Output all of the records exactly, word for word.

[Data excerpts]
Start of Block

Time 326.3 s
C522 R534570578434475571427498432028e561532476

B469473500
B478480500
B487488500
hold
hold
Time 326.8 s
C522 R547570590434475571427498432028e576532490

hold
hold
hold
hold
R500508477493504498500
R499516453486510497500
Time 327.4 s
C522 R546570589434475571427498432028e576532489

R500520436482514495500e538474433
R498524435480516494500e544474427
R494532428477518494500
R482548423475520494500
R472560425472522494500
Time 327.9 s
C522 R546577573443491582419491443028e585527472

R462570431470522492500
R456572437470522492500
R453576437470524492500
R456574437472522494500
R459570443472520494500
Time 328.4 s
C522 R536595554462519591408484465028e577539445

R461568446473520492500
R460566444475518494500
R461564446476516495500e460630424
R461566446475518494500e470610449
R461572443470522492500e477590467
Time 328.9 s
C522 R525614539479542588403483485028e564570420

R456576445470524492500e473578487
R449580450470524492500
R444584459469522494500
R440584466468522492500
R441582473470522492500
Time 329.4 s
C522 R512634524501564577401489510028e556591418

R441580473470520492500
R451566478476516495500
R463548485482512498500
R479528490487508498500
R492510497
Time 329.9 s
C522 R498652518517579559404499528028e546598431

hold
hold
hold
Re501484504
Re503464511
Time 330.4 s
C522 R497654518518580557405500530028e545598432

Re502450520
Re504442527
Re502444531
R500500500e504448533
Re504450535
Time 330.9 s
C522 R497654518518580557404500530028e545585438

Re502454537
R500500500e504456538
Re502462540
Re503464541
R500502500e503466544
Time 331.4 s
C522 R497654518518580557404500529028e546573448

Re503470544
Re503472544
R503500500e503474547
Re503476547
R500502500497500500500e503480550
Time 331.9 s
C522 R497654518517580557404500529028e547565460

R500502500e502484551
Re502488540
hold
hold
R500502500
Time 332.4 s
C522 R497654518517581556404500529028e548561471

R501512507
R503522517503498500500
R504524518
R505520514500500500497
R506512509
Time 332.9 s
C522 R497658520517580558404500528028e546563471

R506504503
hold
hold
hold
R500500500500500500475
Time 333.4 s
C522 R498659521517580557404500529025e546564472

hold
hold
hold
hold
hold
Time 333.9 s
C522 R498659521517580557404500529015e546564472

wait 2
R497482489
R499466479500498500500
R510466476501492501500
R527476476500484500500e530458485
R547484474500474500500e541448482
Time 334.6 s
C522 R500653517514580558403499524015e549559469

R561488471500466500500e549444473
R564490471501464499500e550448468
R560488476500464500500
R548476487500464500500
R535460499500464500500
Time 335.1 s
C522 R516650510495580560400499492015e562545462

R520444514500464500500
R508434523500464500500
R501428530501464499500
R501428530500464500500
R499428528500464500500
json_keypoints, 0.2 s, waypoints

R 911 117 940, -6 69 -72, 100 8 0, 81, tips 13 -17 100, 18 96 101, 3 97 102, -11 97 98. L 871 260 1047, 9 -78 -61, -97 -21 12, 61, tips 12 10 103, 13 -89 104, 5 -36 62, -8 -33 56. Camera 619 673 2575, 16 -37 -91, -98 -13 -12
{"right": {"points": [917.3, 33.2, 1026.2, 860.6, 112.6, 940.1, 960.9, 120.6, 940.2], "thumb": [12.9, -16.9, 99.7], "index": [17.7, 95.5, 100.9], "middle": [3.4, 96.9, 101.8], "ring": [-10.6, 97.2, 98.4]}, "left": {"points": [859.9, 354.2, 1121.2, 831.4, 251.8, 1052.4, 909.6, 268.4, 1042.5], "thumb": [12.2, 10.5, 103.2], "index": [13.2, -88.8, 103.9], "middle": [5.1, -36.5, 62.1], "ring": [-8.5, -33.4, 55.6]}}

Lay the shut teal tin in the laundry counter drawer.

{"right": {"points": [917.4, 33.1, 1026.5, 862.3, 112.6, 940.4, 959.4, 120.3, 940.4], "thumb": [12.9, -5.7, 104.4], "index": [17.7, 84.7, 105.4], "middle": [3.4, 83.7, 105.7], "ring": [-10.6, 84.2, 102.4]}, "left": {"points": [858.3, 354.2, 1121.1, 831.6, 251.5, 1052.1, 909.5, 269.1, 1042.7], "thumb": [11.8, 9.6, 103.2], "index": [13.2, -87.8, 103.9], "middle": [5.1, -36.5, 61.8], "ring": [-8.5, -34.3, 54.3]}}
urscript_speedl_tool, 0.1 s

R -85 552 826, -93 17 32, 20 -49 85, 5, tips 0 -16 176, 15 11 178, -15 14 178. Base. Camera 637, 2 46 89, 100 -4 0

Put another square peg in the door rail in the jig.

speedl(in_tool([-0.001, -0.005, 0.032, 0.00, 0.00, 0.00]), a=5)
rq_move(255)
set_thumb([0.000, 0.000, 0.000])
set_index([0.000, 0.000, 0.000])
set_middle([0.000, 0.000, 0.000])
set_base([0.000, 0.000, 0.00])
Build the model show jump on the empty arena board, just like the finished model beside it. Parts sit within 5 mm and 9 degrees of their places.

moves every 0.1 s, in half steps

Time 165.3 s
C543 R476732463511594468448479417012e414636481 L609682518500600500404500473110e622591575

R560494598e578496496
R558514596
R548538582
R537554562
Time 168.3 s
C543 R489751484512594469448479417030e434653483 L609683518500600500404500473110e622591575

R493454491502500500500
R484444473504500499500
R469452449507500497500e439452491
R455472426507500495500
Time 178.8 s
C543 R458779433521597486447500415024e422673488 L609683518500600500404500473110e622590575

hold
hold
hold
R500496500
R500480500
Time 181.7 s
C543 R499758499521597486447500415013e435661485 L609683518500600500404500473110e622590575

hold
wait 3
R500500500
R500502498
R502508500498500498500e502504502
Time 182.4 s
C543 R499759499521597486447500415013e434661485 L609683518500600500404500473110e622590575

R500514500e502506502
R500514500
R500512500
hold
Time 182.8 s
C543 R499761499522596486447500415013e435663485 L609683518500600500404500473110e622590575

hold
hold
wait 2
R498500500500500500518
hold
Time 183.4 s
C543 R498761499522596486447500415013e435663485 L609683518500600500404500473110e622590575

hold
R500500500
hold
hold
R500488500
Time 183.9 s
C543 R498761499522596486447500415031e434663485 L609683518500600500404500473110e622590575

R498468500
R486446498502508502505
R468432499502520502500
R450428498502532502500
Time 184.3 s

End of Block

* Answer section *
Time 326.3 s
C522 R534570578434475571427498432028e561532476

B469473500
B478480500
B487488500
hold
hold
Time 326.8 s
C522 R547570590434475571427498432028e576532490

hold
hold
hold
hold
R500508477493504498500
R499516453486510497500
Time 327.4 s
C522 R546570589434475571427498432028e576532489

R500520436482514495500e538474433
R498524435480516494500e544474427
R494532428477518494500
R482548423475520494500
R472560425472522494500
Time 327.9 s
C522 R546577573443491582419491443028e585527472

R462570431470522492500
R456572437470522492500
R453576437470524492500
R456574437472522494500
R459570443472520494500
Time 328.4 s
C522 R536595554462519591408484465028e577539445

R461568446473520492500
R460566444475518494500
R461564446476516495500e460630424
R461566446475518494500e470610449
R461572443470522492500e477590467
Time 328.9 s
C522 R525614539479542588403483485028e564570420

R456576445470524492500e473578487
R449580450470524492500
R444584459469522494500
R440584466468522492500
R441582473470522492500
Time 329.4 s
C522 R512634524501564577401489510028e556591418

R441580473470520492500
R451566478476516495500
R463548485482512498500
R479528490487508498500
R492510497
Time 329.9 s
C522 R498652518517579559404499528028e546598431

hold
hold
hold
Re501484504
Re503464511
Time 330.4 s
C522 R497654518518580557405500530028e545598432

Re502450520
Re504442527
Re502444531
R500500500e504448533
Re504450535
Time 330.9 s
C522 R497654518518580557404500530028e545585438

Re502454537
R500500500e504456538
Re502462540
Re503464541
R500502500e503466544
Time 331.4 s
C522 R497654518518580557404500529028e546573448

Re503470544
Re503472544
R503500500e503474547
Re503476547
R500502500497500500500e503480550
Time 331.9 s
C522 R497654518517580557404500529028e547565460

R500502500e502484551
Re502488540
hold
hold
R500502500
Time 332.4 s
C522 R497654518517581556404500529028e548561471

R501512507
R503522517503498500500
R504524518
R505520514500500500497
R506512509
Time 332.9 s
C522 R497658520517580558404500528028e546563471

R506504503
hold
hold
hold
R500500500500500500475
Time 333.4 s
C522 R498659521517580557404500529025e546564472

hold
hold
hold
hold
hold
Time 333.9 s
C522 R498659521517580557404500529015e546564472

wait 2
R497482489
R499466479500498500500
R510466476501492501500
R527476476500484500500e530458485
R547484474500474500500e541448482
Time 334.6 s
C522 R500653517514580558403499524015e549559469

R561488471500466500500e549444473
R564490471501464499500e550448468
R560488476500464500500
R548476487500464500500
R535460499500464500500
Time 335.1 s
C522 R516650510495580560400499492015e562545462

R520444514500464500500
R508434523500464500500
R501428530501464499500
R501428530500464500500
R499428528500464500500
json_keypoints, 0.2 s, waypoints

R 911 117 940, -6 69 -72, 100 8 0, 81, tips 13 -17 100, 18 96 101, 3 97 102, -11 97 98. L 871 260 1047, 9 -78 -61, -97 -21 12, 61, tips 12 10 103, 13 -89 104, 5 -36 62, -8 -33 56. Camera 619 673 2575, 16 -37 -91, -98 -13 -12
{"right": {"points": [917.3, 33.2, 1026.2, 860.6, 112.6, 940.1, 960.9, 120.6, 940.2], "thumb": [12.9, -16.9, 99.7], "index": [17.7, 95.5, 100.9], "middle": [3.4, 96.9, 101.8], "ring": [-10.6, 97.2, 98.4]}, "left": {"points": [859.9, 354.2, 1121.2, 831.4, 251.8, 1052.4, 909.6, 268.4, 1042.5], "thumb": [12.2, 10.5, 103.2], "index": [13.2, -88.8, 103.9], "middle": [5.1, -36.5, 62.1], "ring": [-8.5, -33.4, 55.6]}}

Lay the shut teal tin in the laundry counter drawer.

{"right": {"points": [917.4, 33.1, 1026.5, 862.3, 112.6, 940.4, 959.4, 120.3, 940.4], "thumb": [12.9, -5.7, 104.4], "index": [17.7, 84.7, 105.4], "middle": [3.4, 83.7, 105.7], "ring": [-10.6, 84.2, 102.4]}, "left": {"points": [858.3, 354.2, 1121.1, 831.6, 251.5, 1052.1, 909.5, 269.1, 1042.7], "thumb": [11.8, 9.6, 103.2], "index": [13.2, -87.8, 103.9], "middle": [5.1, -36.5, 61.8], "ring": [-8.5, -34.3, 54.3]}}
urscript_speedl_tool, 0.1 s

R -85 552 826, -93 17 32, 20 -49 85, 5, tips 0 -16 176, 15 11 178, -15 14 178. Base. Camera 637, 2 46 89, 100 -4 0

Put another square peg in the door rail in the jig.

speedl(in_tool([-0.001, -0.005, 0.032, 0.00, 0.00, 0.00]), a=5)
rq_move(255)
set_thumb([0.000, 0.000, 0.000])
set_index([0.000, 0.000, 0.000])
set_middle([0.000, 0.000, 0.000])
set_base([0.000, 0.000, 0.00])
Build the model show jump on the empty arena board, just like the finished model beside it. Parts sit within 5 mm and 9 degrees of their places.

moves every 0.1 s, in half steps

Time 165.3 s
C543 R476732463511594468448479417012e414636481 L609682518500600500404500473110e622591575

R560494598e578496496
R558514596
R548538582
R537554562
Time 168.3 s
C543 R489751484512594469448479417030e434653483 L609683518500600500404500473110e622591575

R493454491502500500500
R484444473504500499500
R469452449507500497500e439452491
R455472426507500495500
Time 178.8 s
C543 R458779433521597486447500415024e422673488 L609683518500600500404500473110e622590575

hold
hold
hold
R500496500
R500480500
Time 181.7 s
C543 R499758499521597486447500415013e435661485 L609683518500600500404500473110e622590575

hold
wait 3
R500500500
R500502498
R502508500498500498500e502504502
Time 182.4 s
C543 R499759499521597486447500415013e434661485 L609683518500600500404500473110e622590575

R500514500e502506502
R500514500
R500512500
hold
Time 182.8 s
C543 R499761499522596486447500415013e435663485 L609683518500600500404500473110e622590575

hold
hold
wait 2
R498500500500500500518
hold
Time 183.4 s
C543 R498761499522596486447500415013e435663485 L609683518500600500404500473110e622590575

hold
R500500500
hold
hold
R500488500
Time 183.9 s
C543 R498761499522596486447500415031e434663485 L609683518500600500404500473110e622590575

R498468500
R486446498502508502505
R468432499502520502500
R450428498502532502500
Time 184.3 s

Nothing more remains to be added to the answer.